POIPET, Cambodia - Some 188,000 Cambodians who help keep major Thai industries afloat
but often lack official work permits have streamed across the border
since the junta warned last week that illegal foreign workers face
arrest and deportation.
At a meeting in Bangkok yesterday, Cambodia’s ambassador and
Thailand’s top foreign ministry bureaucrat agreed to quash “rumours” of a
crackdown and to set up a hotline on labour issues.
Ambassador Eat Sophea also dismissed rumours of the shooting and
abuse of Cambodian migrants by Thai authorities among the factors
believed to be triggering the mass departures.

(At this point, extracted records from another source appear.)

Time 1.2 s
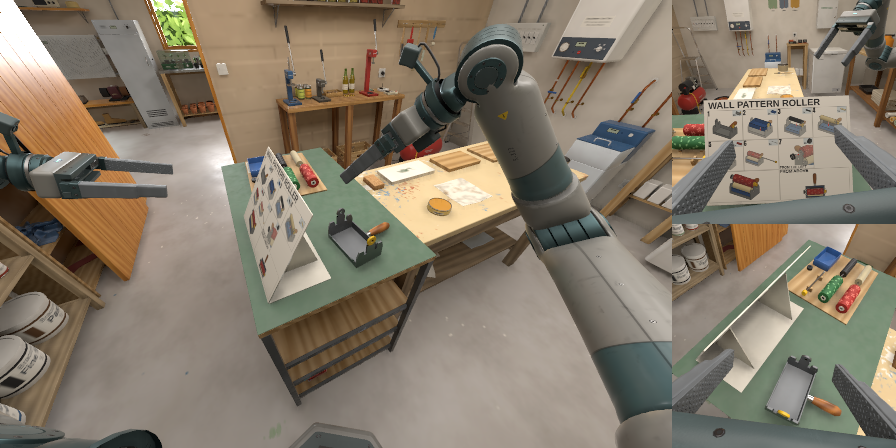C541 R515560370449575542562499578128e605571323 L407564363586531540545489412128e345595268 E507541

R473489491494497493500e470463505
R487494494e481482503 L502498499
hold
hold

The junta which took power last month has insisted there is no
crackdown and tried to calm the panic that has seen the exodus of what
could be, by some estimates, the entire undocumented Cambodian
population in Thailand.
But if the meeting was intended to mend fences between the two
governments, Cambodian Interior Minister Sar Kheng was in more combative
mood as he later placed blame for the crisis squarely at Bangkok’s
door.
After the military coup in Thailand, the Thai military leaders sent
illegal Cambodian migrant workers in without informing and
discussing with Cambodia, he said in Phnom Penh, adding that eight
people had been killed in traffic accidents linked to the exodus.